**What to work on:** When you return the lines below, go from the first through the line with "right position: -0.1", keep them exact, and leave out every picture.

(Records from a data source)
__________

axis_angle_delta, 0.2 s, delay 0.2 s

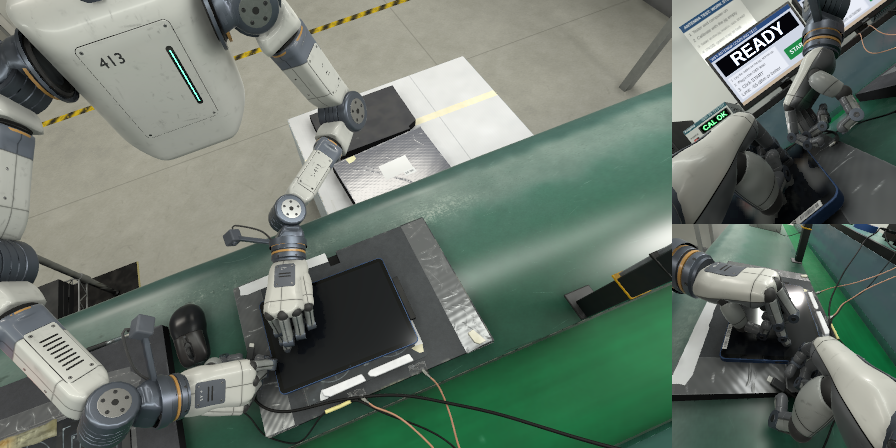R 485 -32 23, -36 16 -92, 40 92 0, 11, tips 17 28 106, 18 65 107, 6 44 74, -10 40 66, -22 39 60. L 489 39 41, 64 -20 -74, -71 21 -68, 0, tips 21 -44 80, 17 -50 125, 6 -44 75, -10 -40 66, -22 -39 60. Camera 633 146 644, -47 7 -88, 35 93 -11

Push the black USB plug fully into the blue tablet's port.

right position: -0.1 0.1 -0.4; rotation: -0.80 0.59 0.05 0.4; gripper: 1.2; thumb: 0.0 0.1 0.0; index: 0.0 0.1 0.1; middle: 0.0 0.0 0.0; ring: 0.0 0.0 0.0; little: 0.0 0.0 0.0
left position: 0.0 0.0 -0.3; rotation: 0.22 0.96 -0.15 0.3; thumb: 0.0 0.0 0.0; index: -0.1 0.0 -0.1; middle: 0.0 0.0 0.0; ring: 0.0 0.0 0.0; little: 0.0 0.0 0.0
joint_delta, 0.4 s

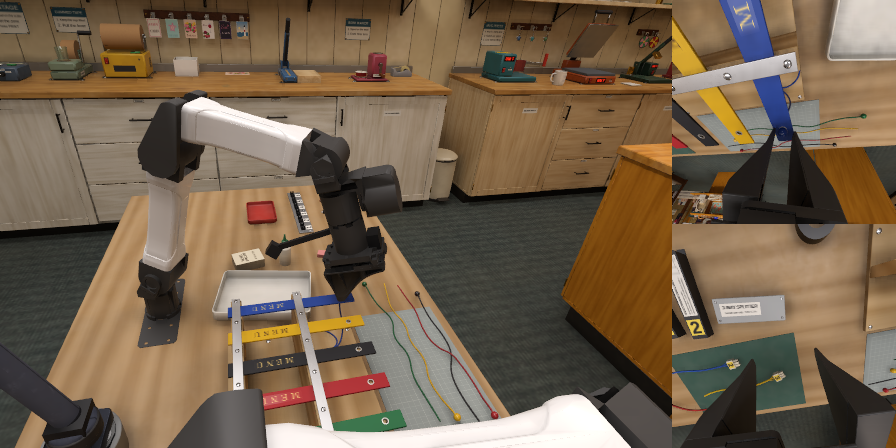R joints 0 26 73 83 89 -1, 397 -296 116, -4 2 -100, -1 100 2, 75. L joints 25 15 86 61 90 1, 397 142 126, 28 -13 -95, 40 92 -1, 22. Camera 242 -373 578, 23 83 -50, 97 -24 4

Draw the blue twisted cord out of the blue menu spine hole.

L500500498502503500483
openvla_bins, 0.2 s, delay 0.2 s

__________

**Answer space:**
axis_angle_delta, 0.2 s, delay 0.2 s

R 485 -32 23, -36 16 -92, 40 92 0, 11, tips 17 28 106, 18 65 107, 6 44 74, -10 40 66, -22 39 60. L 489 39 41, 64 -20 -74, -71 21 -68, 0, tips 21 -44 80, 17 -50 125, 6 -44 75, -10 -40 66, -22 -39 60. Camera 633 146 644, -47 7 -88, 35 93 -11

Push the black USB plug fully into the blue tablet's port.

right position: -0.1 0.1 -0.4; rotation: -0.80 0.59 0.05 0.4; gripper: 1.2; thumb: 0.0 0.1 0.0; index: 0.0 0.1 0.1; middle: 0.0 0.0 0.0; ring: 0.0 0.0 0.0; little: 0.0 0.0 0.0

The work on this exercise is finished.